MO Intel and HP have invested around $3B in IPF to date.

Thanks for the numbers. They are helpful. I'm really just trying to determine whether or not this ultra high end market is viable, and it appears it is assuming a company can get most of the marketshare in this niche. The gradual death of high end PA-RISC, Sparc, Alpha, and MIPs over the years have made me suspect. Most of those came at the hand of low cost Xeon and now Linux. Are we sure ia-32e or AMD64 isn't going to displace some of this IPF marketshare and make the market even smaller? You cite Sparc as a target, yet Sun now has AMD64 to move their existing customers to. IPF has to be good enough to create a large enough market to make it self sustaining. I think it is going to be a challenge.

HailMary

02/19/04 11:25 AM

#26764 RE: chipguy #26761

IMO Intel and HP have invested around $3B in IPF to date.
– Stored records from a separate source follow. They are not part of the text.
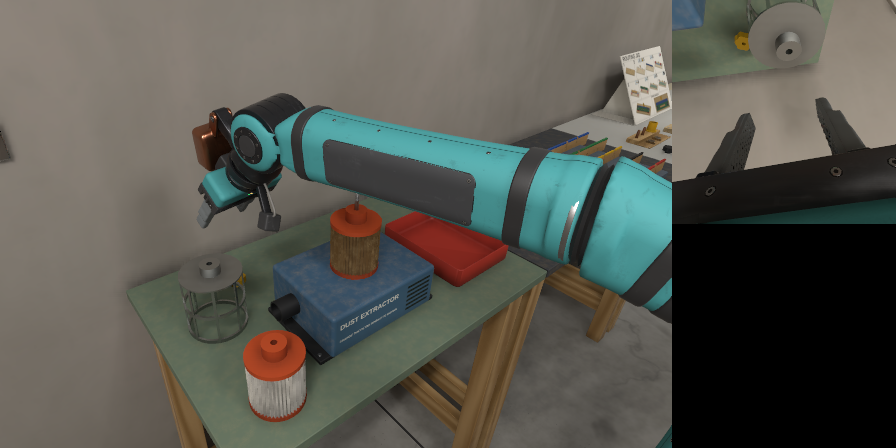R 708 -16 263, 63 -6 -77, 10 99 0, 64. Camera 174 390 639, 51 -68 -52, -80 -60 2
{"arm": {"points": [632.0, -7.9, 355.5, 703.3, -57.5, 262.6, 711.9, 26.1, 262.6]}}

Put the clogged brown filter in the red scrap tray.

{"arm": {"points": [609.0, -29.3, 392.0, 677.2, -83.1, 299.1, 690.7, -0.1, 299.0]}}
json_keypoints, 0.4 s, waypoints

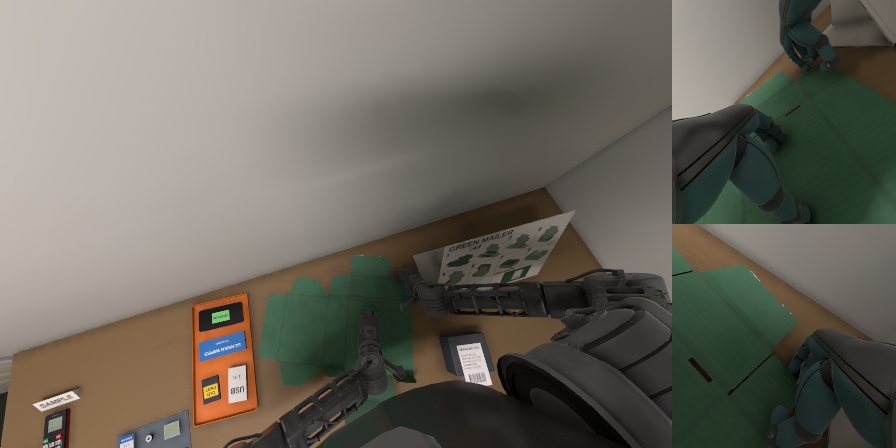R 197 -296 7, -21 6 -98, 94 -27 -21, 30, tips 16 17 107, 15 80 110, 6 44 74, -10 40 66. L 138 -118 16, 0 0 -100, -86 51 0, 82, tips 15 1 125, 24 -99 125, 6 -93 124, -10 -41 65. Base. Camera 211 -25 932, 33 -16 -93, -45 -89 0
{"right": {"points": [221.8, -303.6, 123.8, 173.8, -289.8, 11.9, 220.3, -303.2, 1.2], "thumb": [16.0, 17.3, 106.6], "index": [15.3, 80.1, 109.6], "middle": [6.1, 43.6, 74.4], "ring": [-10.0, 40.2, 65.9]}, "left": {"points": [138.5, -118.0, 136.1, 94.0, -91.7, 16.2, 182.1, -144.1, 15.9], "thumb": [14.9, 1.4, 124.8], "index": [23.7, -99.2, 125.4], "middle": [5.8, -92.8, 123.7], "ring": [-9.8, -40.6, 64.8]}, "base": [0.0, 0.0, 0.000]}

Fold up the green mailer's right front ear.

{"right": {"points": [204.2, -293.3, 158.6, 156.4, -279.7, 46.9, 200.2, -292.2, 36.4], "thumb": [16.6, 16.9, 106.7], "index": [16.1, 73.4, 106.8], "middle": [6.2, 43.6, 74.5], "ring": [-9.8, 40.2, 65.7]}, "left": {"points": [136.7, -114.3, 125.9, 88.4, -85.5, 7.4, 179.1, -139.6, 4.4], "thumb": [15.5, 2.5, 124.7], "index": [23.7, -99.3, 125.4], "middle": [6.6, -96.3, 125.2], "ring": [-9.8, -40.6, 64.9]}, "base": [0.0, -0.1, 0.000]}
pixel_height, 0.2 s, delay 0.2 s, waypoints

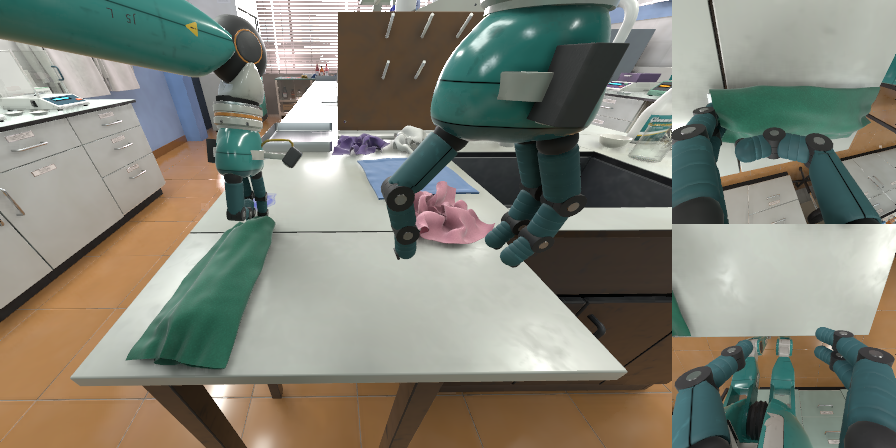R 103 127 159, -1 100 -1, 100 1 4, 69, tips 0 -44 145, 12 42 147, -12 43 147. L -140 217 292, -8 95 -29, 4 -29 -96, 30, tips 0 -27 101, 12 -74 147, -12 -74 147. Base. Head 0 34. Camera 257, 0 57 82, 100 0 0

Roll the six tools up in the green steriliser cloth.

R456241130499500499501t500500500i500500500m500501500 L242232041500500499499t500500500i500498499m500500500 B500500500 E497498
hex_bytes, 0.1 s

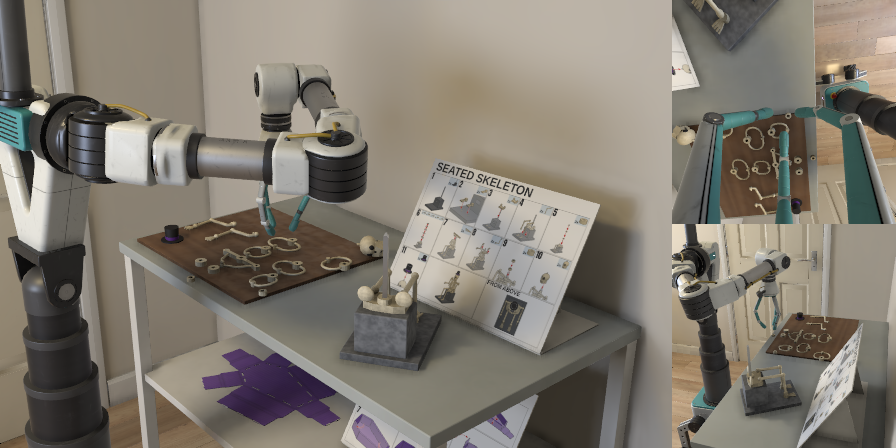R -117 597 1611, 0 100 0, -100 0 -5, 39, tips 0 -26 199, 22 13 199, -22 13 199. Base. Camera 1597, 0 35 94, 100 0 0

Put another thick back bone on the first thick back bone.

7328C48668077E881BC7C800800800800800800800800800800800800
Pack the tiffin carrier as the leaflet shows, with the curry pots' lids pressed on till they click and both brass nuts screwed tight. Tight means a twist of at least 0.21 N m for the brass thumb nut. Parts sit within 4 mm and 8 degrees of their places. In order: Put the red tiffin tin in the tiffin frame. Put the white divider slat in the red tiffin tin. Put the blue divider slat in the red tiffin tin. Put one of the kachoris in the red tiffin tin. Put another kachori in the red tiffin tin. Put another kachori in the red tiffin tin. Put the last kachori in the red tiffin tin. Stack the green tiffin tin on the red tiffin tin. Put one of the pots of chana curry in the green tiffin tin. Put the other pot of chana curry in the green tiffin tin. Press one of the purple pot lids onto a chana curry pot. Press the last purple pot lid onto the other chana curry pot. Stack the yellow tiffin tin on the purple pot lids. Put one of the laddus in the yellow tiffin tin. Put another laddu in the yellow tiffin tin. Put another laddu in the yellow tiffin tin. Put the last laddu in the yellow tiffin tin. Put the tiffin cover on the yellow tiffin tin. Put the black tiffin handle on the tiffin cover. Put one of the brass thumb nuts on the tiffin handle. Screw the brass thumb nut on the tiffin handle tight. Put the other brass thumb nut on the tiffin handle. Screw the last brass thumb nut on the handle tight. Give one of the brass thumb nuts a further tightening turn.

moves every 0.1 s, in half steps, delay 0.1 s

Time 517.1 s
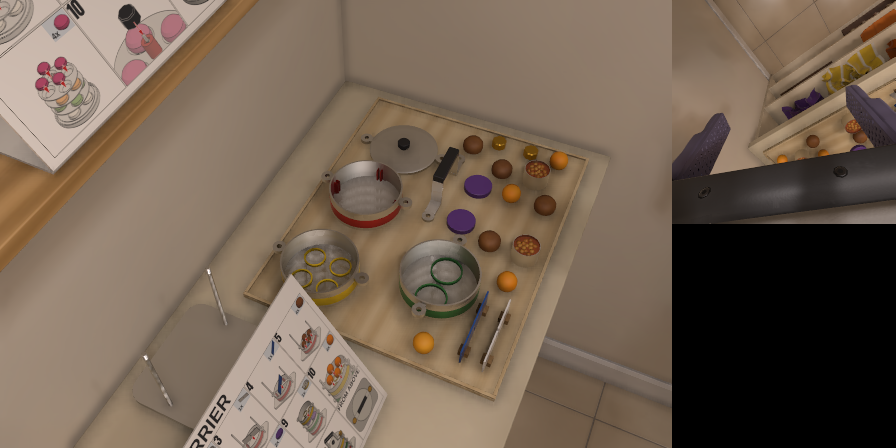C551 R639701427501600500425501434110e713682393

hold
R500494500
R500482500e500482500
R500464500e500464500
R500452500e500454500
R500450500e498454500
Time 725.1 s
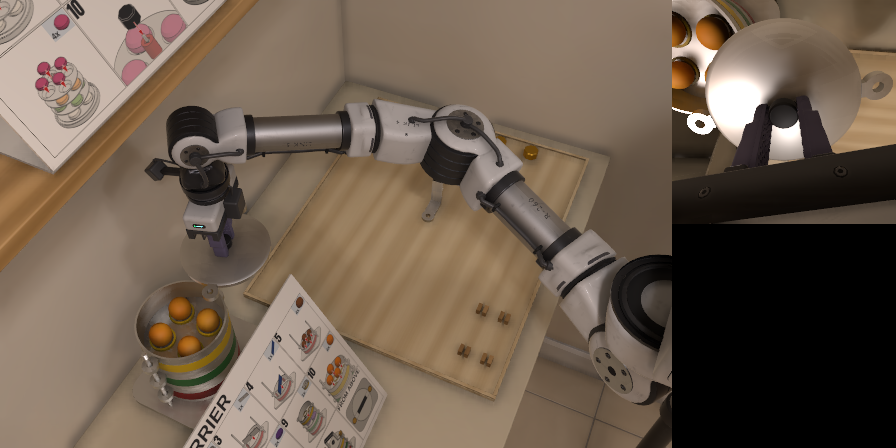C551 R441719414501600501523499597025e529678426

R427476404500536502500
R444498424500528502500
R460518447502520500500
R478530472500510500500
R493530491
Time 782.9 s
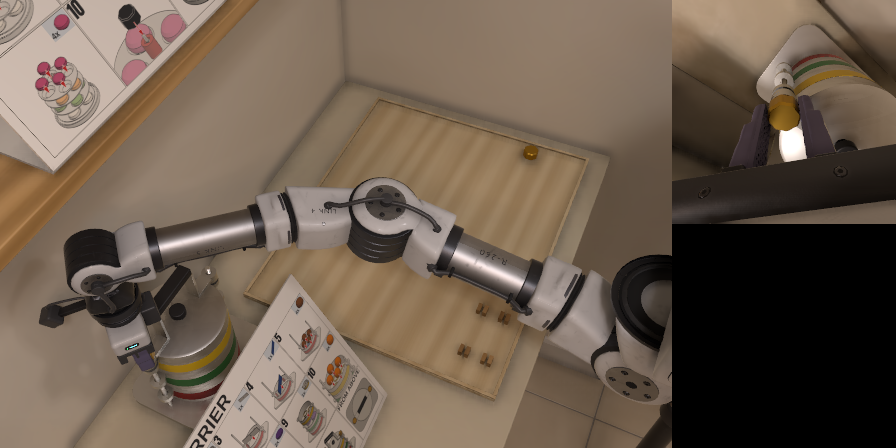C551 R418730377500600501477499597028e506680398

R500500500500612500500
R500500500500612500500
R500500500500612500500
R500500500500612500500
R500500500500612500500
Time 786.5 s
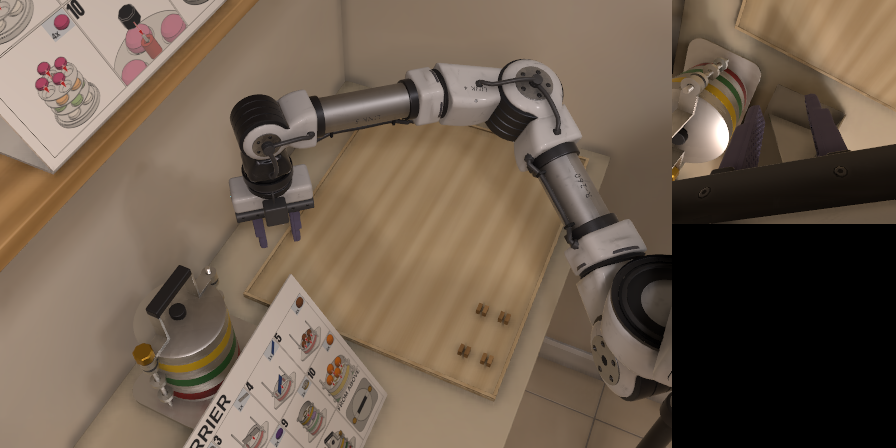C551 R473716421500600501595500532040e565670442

Another thought. It will be a long time before another company attempts a new architecture given the price of entry. So I think it is IPF, x86, or bust for anything but embedded. Maybe over time x86 will be able to drop most of the legacy ugliness and become more useful. It is already going in the right direction. I'm sure we haven't seen the last of the extensions and evolution.

jhalada

02/19/04 12:59 PM

#26782 RE: chipguy #26761

chipguy,

Replacing a good portion of PA-RISC, Alpha, and SGI MIPS will bring IPF to well over 500k units per year. SPARC is a juicy target for IPF and it runs around 1m units per year.

You are assuming that the long suffering souls in the niche markets want to jump right into another niche. My opinion is that most of them want to join the mainstream and leave the pains of niche market behind.